Bianca Castafiore? said...

well, maggie mahar is just stupid. and calling her a wonk-blogger is a gift...

[how am i doing? did i take the bate? i have to admit that federer has my attention at the moment... which can only mean... ALLEZ, NADAL! 5-ALL SECOND SET...]

whatever. you are an awesome blogger of the first order. for maggie's benefit, i'll explain that a blogger of the first order is someone who writes of what s/he knows, convincingly and well. [those are the requisite adverbs, miss maggie. please don't tell me i am the first to call you "miss maggie." i mean, *really*, there must be at least some old lover out there who has screamed in your (somnolent) ear:

HEY, WAKE UP, MAGGIE, I THINK I GOT SOMETHIN' TO SAY TO YOU!]

for what it's worth, i wrote my take -- that'd be the patient's take -- on the checklist (oops, free advertising for your next post, pit stop!)... last september:
cleverly called The Checklist.

Anonymous said...

Honestly, why would you care what Maggie thinks? Frankly, I stopped reading her crap long ago. She has an agenda and is good at only quoting studies supporting her agenda. She also does a piss poor job of actually critically reading the study rather parrots the conclusion. Then throw in a complete lack of hands on knowledge of our field.
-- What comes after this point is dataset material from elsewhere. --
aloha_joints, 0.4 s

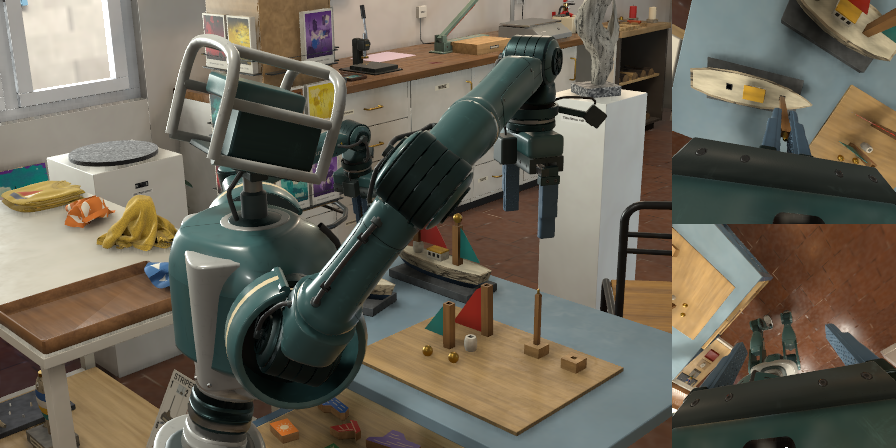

Frankly, I would personally take the slight ( I don't know what it is...as i said I refuse to read the shit she shovels) as a compliment.

Anonymous said...

In the very most precious development, we find that Gawande's speech has been plagerized!! It's so good plagerizers like it!

"Medical students at the University of Alberta are disappointed after they say their dean copied a graduation speech.

Students say a speech given by dean of medicine Philip Baker during a convocation banquet Friday night, which told personal stories about how medical science has helped his wife and children, was lifted from a talk given by surgeon Atul Gawande at Stanford University's 2010 medical school convocation."

http://www.cbc.ca/news/canada/edmonton/story/2011/06/12/edm-university-alberta-speech.html

I laughed till I cried.

Gary M. Levin said...

My first reaction to Maggie's comment about the number of physicians increasing from 2.5/patient to over 15/ patient at Johns Hopkins Hospital is that it must cost far more with 15 doctors than 2.5 . Not exactly is the 0.5 (med student). This sounds like supply far exceeding demand, which of course generates more billing and needless procedures. Am I missing something?